Para la sesión de fotos que acompaña a estas líneas ha elegido una chaqueta de Rochas de hace 16 años. Su diseño de líneas rectas podría ser el de cualquier prenda recién lanzada al mercado. "Soy bastante clásica, pero tengo cosas que se anticipan un poco al tiempo", sopesa. De hecho, si pudiera cambiar su armario por el de otra persona elegiría el de Elsa Schiaparelli, que se adelantó a su tiempo como pocos. También aceptaría el trueque con cualquiera de las musas de Woody Allen en sus películas del siglo pasado, como Diane Keaton en Misterioso asesinato en Manhattan (1993). Sus estilismos masculinos encajan a la perfección con los de Eva, que rehúye de escotes y prendas ajustadas. Su versión de la feminidad (estilísticamente hablando) se concentra en la barra de labios roja. Su armario está, además, lleno de anécdotas dignas de novela.

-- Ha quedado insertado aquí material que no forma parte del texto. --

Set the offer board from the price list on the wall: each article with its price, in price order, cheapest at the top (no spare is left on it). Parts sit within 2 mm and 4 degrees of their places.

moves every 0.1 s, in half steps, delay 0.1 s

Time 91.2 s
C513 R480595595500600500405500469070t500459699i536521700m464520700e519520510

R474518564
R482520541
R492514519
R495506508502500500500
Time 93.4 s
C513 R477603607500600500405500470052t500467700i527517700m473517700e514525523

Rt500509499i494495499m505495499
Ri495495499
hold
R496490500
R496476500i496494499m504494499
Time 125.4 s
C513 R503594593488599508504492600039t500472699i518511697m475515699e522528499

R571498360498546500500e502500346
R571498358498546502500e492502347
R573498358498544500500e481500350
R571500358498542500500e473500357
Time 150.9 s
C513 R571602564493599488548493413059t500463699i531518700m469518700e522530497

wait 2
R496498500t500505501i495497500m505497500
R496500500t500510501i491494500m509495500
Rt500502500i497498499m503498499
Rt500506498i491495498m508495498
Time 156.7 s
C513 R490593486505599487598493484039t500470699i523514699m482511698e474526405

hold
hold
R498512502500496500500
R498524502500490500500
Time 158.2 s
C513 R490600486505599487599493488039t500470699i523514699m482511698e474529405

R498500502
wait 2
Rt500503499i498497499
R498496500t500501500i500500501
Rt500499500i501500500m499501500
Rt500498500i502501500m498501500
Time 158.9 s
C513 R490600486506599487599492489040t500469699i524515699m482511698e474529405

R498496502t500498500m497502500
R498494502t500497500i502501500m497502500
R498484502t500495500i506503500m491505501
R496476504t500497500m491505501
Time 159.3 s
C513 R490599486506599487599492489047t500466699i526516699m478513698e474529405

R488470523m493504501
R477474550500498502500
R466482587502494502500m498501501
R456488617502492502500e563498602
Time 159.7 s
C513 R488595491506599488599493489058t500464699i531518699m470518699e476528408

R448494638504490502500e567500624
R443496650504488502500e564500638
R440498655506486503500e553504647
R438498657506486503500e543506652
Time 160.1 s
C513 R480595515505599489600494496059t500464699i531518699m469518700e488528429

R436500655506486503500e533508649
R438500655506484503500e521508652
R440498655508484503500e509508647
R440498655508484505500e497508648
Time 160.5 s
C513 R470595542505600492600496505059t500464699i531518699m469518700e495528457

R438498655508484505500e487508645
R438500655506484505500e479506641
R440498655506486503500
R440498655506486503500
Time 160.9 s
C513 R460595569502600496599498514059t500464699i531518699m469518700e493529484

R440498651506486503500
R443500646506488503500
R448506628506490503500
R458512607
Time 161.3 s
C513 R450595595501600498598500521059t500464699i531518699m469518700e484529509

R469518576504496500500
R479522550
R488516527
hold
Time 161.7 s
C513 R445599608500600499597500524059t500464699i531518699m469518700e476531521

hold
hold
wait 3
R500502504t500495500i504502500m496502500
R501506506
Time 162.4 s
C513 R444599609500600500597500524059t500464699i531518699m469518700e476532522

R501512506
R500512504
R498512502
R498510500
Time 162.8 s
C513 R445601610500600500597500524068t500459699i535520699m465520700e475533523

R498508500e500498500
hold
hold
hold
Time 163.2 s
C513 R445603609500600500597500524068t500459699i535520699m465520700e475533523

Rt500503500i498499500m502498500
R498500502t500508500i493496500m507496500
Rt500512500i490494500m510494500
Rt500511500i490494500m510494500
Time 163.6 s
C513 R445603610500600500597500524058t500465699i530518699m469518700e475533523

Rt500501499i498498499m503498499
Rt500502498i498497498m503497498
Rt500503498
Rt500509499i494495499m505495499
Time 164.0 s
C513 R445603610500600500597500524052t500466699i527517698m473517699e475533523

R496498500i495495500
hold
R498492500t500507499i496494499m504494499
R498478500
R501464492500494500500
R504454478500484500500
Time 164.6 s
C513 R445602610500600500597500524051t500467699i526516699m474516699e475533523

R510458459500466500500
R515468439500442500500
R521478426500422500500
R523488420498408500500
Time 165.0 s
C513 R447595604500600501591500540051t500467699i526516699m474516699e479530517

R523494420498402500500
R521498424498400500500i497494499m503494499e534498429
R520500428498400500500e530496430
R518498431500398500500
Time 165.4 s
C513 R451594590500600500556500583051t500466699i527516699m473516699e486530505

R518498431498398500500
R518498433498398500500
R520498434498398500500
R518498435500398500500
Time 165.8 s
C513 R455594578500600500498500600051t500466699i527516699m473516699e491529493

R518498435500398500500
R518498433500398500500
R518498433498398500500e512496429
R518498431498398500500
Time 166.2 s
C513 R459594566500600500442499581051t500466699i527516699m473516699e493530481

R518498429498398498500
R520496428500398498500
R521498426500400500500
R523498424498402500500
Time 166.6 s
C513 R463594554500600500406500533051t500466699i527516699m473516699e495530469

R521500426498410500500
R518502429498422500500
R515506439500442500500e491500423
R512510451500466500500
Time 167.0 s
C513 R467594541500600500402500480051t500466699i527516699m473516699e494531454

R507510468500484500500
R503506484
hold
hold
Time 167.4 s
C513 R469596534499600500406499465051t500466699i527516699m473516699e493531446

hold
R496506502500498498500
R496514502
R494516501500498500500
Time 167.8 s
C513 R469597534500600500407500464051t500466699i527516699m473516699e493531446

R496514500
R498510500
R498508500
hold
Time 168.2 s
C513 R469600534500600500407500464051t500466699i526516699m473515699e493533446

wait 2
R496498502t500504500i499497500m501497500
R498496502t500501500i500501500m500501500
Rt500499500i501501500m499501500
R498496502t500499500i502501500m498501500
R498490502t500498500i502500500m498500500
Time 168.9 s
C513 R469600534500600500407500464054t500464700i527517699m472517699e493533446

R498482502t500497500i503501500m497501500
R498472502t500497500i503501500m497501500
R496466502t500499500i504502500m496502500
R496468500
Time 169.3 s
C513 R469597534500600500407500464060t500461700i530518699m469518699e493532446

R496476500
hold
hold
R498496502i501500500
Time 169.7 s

Eva Serrano no compra moda compulsivamente: todo lo que posee es fruto de "encuentros". Aún así, ha construido una flamante colección de piezas de culto.

Fotografía: Gema López
Fotografía: Gema López

Los zapatos que luce en estas páginas, por ejemplo, serían un buen punto de partida. "Un día fui a Barcelona a la entrega de un premio literario. Estaba en el taxi, pasamos por delante del escaparate de Rochas y los vi. Le dije al taxista que parara y me los compré", recuerda con gesto de satisfacción. Su narración textil estaría aderezada con una amplísima colección de broches, gafas de ver y piezas heredadas de su madre, como unos bolsos de Loewe. Un clásico escrito con hilo.